If you’re not a Foxes member and get to the stadium early enough, there should be parking around Saffron Street and the Freemans Common Business Park (LE2 7SQ) alongside. Alternatively, there’s Leicester Tigers Rugby Club on Welford Road (LE2 7TR), halfway to the stadium from town, which charges £10 on LCFC match days.
Another option is to use Leicester’s three-line P&R service. From Enderby P&R (LE19 2AB) by the M1 south of the city, the frequent 203 bus (£3 return, every 15mins) runs to Leicester Royal Infirmary, a 7-8min walk from the stadium.
getting in
Buying tickets – when, where, how and how much
Tickets are distributed online, first to Fox members with 50-plus home priority points, then 20-plus, then all with membership (£35, 7-17s £18, under-6s £10, international £30), over the course of a week about a month before each game.
Ticket forwarding and resale by season-ticket holders takes place about three weeks in the run-to the match, up to a few hours before kick-off.
The club also offers a number of hospitality packages, starting with buffet food, a cash bar and a padded seat in the Banks Lounge from £119. Those on the Champions Club Premium deal for ten people (at £600 per person) get a behind-the-scenes tour on match day, a complimentary bar and four-course menu – plus, of course, comfortable private seating.
For all enquiries, contact (UK only 0344 815 5000 option 1, Mon-Fri 9am-5pm) or email ticketsinfo@lcfc.co.uk.
Pricing is divided into three match categories, A-C, and six age brackets.
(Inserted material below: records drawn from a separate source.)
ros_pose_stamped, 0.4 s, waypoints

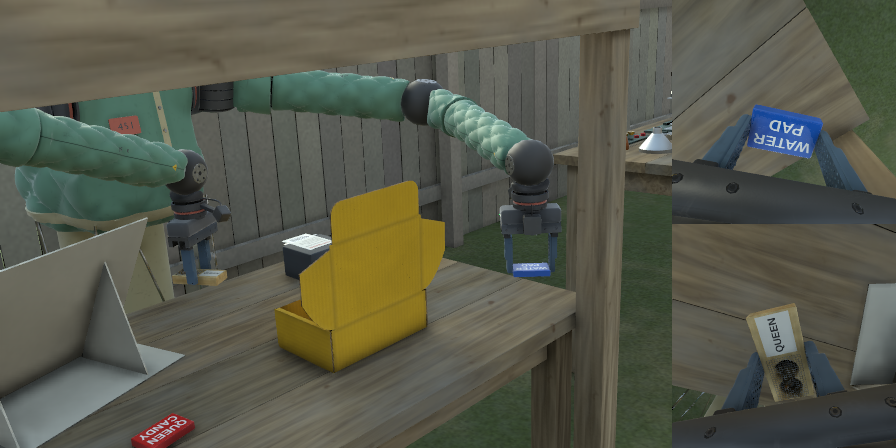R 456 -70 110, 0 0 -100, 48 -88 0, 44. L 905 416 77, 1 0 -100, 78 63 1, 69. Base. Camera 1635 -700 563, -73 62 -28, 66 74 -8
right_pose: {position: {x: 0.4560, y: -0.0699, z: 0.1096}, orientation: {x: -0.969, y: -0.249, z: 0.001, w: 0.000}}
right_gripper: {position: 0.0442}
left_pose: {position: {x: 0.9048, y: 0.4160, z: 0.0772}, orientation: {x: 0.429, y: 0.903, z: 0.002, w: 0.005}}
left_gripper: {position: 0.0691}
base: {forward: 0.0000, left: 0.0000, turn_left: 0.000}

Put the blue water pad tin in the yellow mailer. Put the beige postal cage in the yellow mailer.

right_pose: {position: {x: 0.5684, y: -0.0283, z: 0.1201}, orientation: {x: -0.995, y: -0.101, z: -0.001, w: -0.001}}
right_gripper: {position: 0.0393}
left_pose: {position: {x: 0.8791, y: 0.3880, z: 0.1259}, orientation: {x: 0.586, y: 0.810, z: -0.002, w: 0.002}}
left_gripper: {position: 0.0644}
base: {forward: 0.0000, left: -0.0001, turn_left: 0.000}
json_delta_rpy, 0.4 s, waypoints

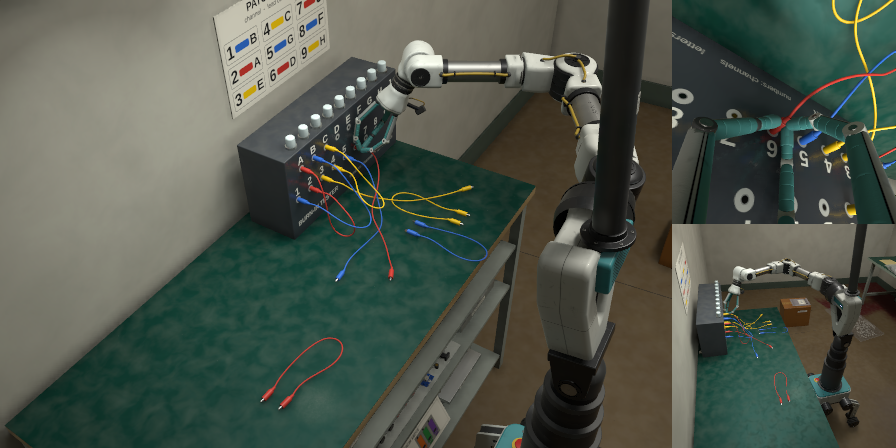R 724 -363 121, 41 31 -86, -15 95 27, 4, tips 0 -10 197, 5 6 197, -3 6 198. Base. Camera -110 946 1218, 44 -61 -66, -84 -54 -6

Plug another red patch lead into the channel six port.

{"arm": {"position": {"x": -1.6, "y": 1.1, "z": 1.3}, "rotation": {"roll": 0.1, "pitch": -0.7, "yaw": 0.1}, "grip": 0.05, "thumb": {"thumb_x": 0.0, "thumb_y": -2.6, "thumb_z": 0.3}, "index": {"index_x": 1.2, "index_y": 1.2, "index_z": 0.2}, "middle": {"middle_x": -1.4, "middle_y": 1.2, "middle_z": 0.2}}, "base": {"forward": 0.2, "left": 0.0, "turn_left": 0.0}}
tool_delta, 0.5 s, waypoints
The best seats in the West/East Stands cost £72 for a Category A game (over-65s/under-22s £55, under-18s £45, under-16s £35, under-12s £22) and £56 for a Category C game, with similar discounts in the lower age brackets.
Behind each end in the North Stand or Kop, you pay £44-£55 for a Category A game, £33-£46 for Category C, with discounts all the way down to £8-£12 for the under-12s to see a Category C game there.
what to buy
Shirts, kits, merchandise and gifts
Facing the Holiday Inn Express hotel, the Foxes Fanstore (Mon-Fri 1oam-7pm, Sat 9am-5pm, Sun 10am-4pm, match days) stocks souvenir T-shirts celebrating the club’s immediate promotion of 2024, The Incredible and Romantic Leicester City, the story of the 2015-16 title run through the eyes of lifelong fan Graeme Norris, and a whole range of retro tops, including the green-with-yellow-pinstripes away number from the Gary Lineker era. The first Leicester shirt to sport a sponsor’s name and the running fox logo, it features the name of long-lost brewers Ind Coope. What could be more retro than Ind Coope?
The home shirt for 2024-25 puts blue to the fore, only the sponsor’s name, badge and adidas three stripes in white – apart from a stylish semi-circle of gold around the V-neck collar. Away is… OK, away is different, let’s say, an explosion of pink and yellow around a black background. Not something you could see Frank Worthington wearing. The third kit is a reverse of the home one, mainly white with blue markings.
Where to Drink
Pre-match beers for fans and casual visitors
In the same building as the Holiday Inn Express hotel by the ground, the Fox & Soar opens match days for LCFC fans for two hours before and after the game.
Across the road, season-ticket holders crowd into the 1984 Sports Bar, beside the match-day ticket office.
Beyond, bars near here and the former Filbert Street site fill with home fans on match days. This is certainly true of the F Bar tucked away on Walnut Street and the Symphony Rooms on Burnmoor Street, an events-based venue hired out for weddings and open for Leicester supporters on match days.
Off Aylestone Road in a complex of leisure and retail outlets, Local Hero is a grill pub favoured by home fans while behind on Almond Road, The Counting House is the main pub used by away fans, sport-focused with a hearty kitchen.